Abordant les lois exposées par ceux qu'en son temps on appelait les économistes (de Quesnay à Ricardo), Karl Marx déclarait, dans sa conférence sur le libre-échange (9 janvier 1848) :
"Ces lois se confirment à mesure que le libre-échange se réalise. La première de ces lois, c'est que la concurrence réduit le prix de toute marchandise au minimum de ses frais de production. Ainsi le minimum de salaire est le prix naturel du travail. Et qu'est-ce que le minimum de salaire ? C'est tout juste ce qu'il faut pour faire produire les objets indispensables à la sustentation de l'ouvrier, pour le mettre en état de se nourrir tant bien que mal et de propager tant soit peu sa race."

Encore ne s'agit-il là que d'une position d'équilibre statistique :
"Ne croyons pas pour cela que l'ouvrier n'aura que ce minimum de salaire ; ne croyons pas, non plus, qu'il aura ce minimum de salaire toujours."
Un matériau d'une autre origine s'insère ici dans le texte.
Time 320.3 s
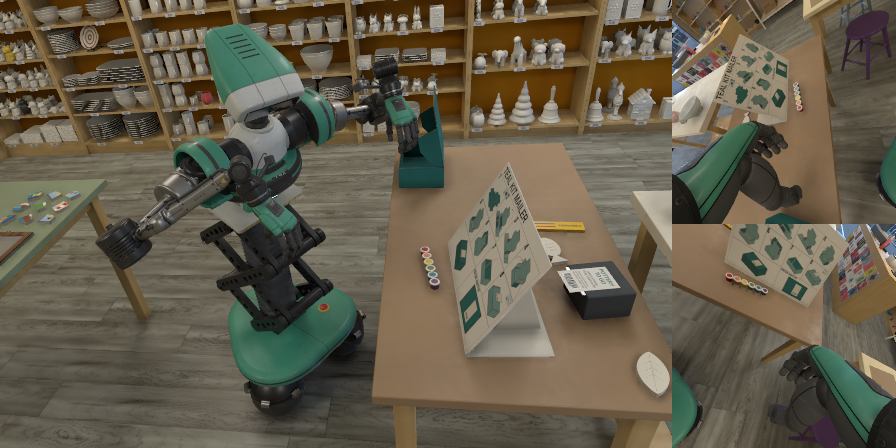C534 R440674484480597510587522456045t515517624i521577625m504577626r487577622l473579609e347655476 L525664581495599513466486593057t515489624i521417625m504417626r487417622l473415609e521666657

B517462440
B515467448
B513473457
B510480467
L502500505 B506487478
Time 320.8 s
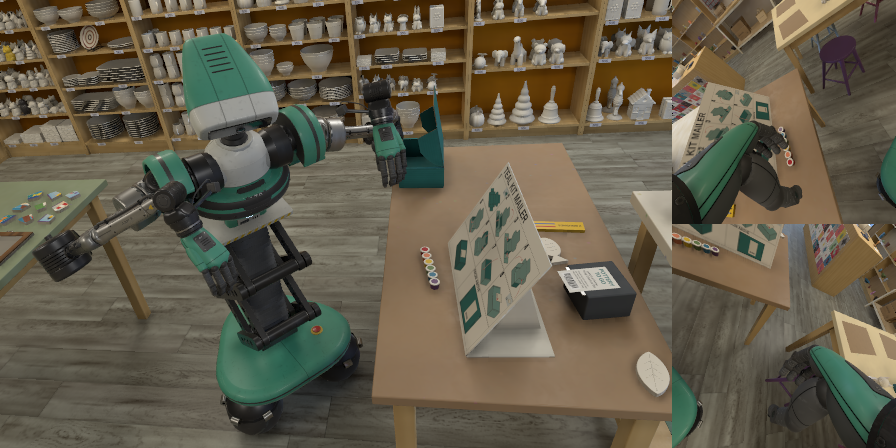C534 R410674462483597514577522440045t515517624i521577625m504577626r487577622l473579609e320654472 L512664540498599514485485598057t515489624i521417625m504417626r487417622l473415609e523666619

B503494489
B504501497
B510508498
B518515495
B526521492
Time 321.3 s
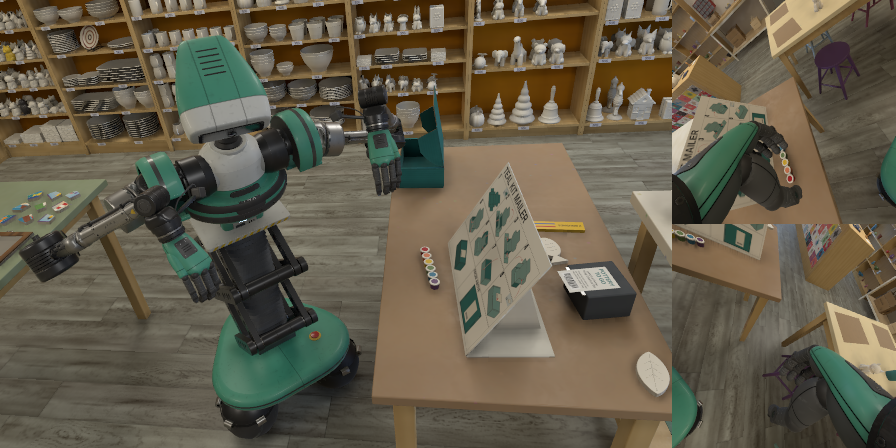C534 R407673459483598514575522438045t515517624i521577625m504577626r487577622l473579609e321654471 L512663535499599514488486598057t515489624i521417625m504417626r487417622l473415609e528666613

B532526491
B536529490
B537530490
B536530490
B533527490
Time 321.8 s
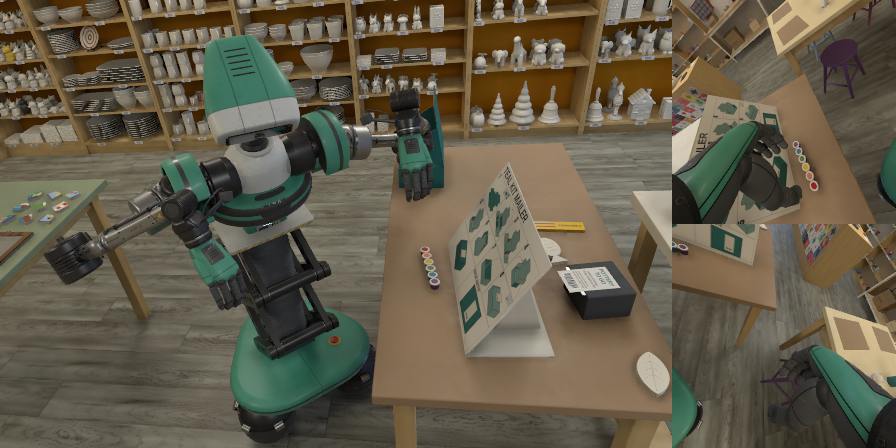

De fait, cet équilibre statistique s'établit sur un temps élargi, mais aussi dans un espace lui-même extensible. Ce qui fait défaut, ici, du point de vue de la rémunération salariale, est en excès, ailleurs ; de même sur l'échelle du temps, par le biais des cycles économiques de longue durée, ou grâce aux possibilités d'endettement, par exemple.
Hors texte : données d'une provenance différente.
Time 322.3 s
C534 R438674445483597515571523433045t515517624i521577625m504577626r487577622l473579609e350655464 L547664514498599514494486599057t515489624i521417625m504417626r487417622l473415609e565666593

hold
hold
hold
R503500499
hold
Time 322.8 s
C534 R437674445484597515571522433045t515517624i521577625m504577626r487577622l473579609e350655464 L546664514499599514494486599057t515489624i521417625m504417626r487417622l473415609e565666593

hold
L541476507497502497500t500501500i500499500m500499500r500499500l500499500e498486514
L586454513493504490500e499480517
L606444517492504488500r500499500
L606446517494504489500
Pour une population donnée, l'équilibration de sa rémunération salariale avec celle d'autres contrées pourra se trouver freinée par l'impérialisme que son propre pays y exerce... pour autant qu'il est vainqueur. Inversement, s'il est vaincu.
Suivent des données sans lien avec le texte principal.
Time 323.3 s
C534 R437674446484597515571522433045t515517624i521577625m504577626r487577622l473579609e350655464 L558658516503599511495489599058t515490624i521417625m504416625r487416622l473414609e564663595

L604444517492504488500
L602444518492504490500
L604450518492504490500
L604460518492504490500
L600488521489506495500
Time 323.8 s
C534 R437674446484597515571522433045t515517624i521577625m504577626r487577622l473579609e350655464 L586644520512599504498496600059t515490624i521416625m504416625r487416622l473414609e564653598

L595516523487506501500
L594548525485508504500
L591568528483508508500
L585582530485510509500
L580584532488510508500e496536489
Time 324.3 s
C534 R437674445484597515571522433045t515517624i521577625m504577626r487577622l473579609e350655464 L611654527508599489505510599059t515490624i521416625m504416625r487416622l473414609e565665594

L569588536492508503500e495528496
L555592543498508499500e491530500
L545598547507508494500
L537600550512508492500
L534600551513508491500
Ainsi, entre les deux impérialismes concurrents que sont la France et l'Allemagne, la chute du mur de Berlin et la politique militaire, diplomatique et économique conqué-rante menée par la seconde en Europe centrale jusqu'à une victoire somme toute écrasante, auront induit un différentiel de puissance qui met les salariés français - y compris par le biais du chômage - dans une situation plutôt difficile, au moins momentanément.

Mais la France n'a pas que l'Allemagne à prendre en compte, bien sûr. Ailleurs, d'autres menées impérialistes la feront avancer ou reculer selon les résultats qu'elle y obtiendra et qui pourront être différents de sa récente défaite face à l'Allemagne.

Jusqu'au jour où, par exemple, la domination allemande lui deviendrait plus ou moins mortifère... Dans ce cas, l'impérialisme des deux pays changerait totalement de physio-nomie, laissant pressentir le pire.